Le jeune Sulnite tendit le sac à Hermeline qui le remercia, un peu surprise. Puis il salua le groupe d'un bref hochement de tête et quitta à son tour la bâtisse. La tension qui pesait sur les épaules des compagnons s'évapora en même temps que lui. Ils osèrent enfin s'installer plus confortablement et sortir de quoi manger. Saï attaqua son repas avec hargne, jetant à Hermeline des regards pleins de ressentiment.
– Quand même, est-ce que c'était vraiment nécessaire de renvoyer Eliz alors qu'on n'a même pas eu le temps de se reposer ? marmonna-t-elle, trouvant manifestement que la princesse avait abusé de son statut.
– J'espère surtout qu'elle ne va pas aller se jeter tête la première dans les ennuis, fit remarquer Razilda.
– Vous devriez toutes les deux lui accorder plus de crédit, répliqua Hermeline agacée. La capitaine Eliz est parfaitement capable de mener à bien une mission aussi simple, même en pleine nuit et sans avoir dormi.
– On ne la sous-estime pas, répondit Saï avec humeur. Au contraire, on ne la considère pas comme un pion. On s'inquiète pour elle, et on préfèrerait qu'elle soit avec nous. N'est-ce pas, m'dame Razilda ?
– Euh, oui... certes..., laissa échapper Razilda, déconcertée d'être ainsi prise à témoin.
– C'est vrai que lorsqu'elle est là, on se sent davantage en sécurité, appuya Yerón.
Razilda se releva de toute sa taille.
– Eh bien, je vais tenter de la remplacer, dit-elle avec dérision. Essayez de dormir, je vais aller monter la garde quelques heures. Kaolan, je viendrai te réveiller.
Elle sortit, repoussant la sensation aussi soudaine qu'incongrue, que sa place n'était plus ici.
Lorsque Saï se réveilla, son premier mouvement fut de regarder autour d'elle. Dans la lueur du petit matin, elle ne vit pas Eliz parmi ses compagnons endormis.
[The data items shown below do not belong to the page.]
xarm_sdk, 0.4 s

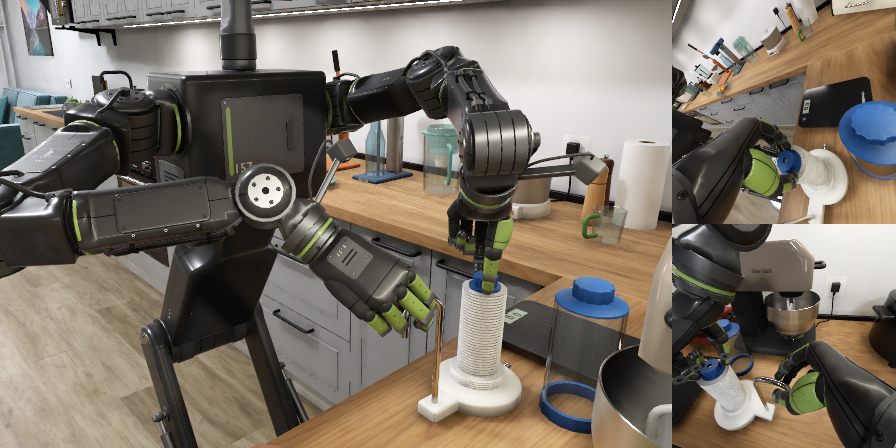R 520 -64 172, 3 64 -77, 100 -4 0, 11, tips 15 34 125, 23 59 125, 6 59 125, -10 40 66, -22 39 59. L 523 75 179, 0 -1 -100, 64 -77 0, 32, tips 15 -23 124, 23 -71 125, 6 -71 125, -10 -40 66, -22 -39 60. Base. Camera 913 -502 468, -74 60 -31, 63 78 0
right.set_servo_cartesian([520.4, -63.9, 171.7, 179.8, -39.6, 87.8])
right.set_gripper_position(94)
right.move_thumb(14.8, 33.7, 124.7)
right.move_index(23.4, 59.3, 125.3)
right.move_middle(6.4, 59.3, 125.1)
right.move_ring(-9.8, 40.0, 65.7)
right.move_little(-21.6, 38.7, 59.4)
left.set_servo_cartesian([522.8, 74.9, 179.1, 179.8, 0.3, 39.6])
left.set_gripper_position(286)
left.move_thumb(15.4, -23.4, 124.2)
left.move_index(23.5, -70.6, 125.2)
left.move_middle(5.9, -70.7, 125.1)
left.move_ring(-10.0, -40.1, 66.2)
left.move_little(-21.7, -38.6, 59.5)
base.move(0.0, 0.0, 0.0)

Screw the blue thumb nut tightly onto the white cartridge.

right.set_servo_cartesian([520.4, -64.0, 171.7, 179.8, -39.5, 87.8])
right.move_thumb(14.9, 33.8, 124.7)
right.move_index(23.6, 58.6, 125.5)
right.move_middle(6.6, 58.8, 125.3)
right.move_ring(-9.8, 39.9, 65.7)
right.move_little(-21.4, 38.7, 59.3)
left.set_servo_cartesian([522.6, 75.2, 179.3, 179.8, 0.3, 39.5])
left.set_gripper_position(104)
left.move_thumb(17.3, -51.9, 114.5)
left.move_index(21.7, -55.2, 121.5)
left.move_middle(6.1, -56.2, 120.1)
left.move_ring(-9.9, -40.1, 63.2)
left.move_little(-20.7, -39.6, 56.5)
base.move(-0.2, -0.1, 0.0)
Elle se redressa et repoussa les couvertures avec affolement. Kaolan était absent lui aussi, mais il était certainement dehors dans un arbre en train de monter la garde. Était-il normal que son amie ne soit pas encore rentrée ? Elle enfila ses bottes, tandis qu'une boule d'angoisse naissait dans sa gorge.
Soudain, la porte s'ouvrit avec un grincement, livrant passage à une Eliz auréolée de la lumière du soleil naissant. Malgré les marques de fatigue sur son visage, elle lança gaiement :
– Debout, tout le monde, j'ai apporté le petit déjeuner !
Tandis que ses amis se réveillaient avec des grommellements variés, elle sortit de son sac un grand linge qui protégeait un assortiment de pâtisseries. Quoique légèrement écrasées, elles mirent aussitôt l'eau à la bouche aux occupants de la bâtisse.
– Cadeau d'Annalena, précisa Eliz. Je suis désolée, mais elles ont dû souffrir dans mon sac.
– Vous ne l'avez tout de même pas accompagnée à l'intérieur de son domaine ? sourcilla Hermeline.
Eliz se servit sans attendre et engloutit une brioche ronde avec délectation.
– Non, pas d'inquiétude, répondit-elle dans un nuage de miettes. Je suis restée à distance des habitations. Elle m'a envoyé une de ses servantes avec tout ça. Je serai bien repartie sans attendre, mais j'ai pensé que ça vous ferait plaisir.
« Après... c'est vraiment très gentil de sa part et je ne voudrais pas passer pour une ingrate, mais je trouve que du pain et du fromage auraient été plus appropriés que des pâtisseries...
– Pourquoi ? C'est bien des pâtisseries, ça change ! s'écria Saï en venant se servir à son tour.
Hermeline soupira et hocha la tête à l'adresse d'Eliz.
– Oui, il semblerait que le sens commun lui fasse encore cruellement défaut, dit-elle. Espérons qu'elle gagnera vite un peu de plomb dans la cervelle et que mon investissement sur elle ne soit pas vain.
Eliz se lécha les doigts et annonça alors :
– Finissez de manger et laissez-moi faire une sieste éclair. Nous nous mettrons en route aussitôt.
Et elle piocha des couvertures au hasard pour aller se rouler en boule dans un coin.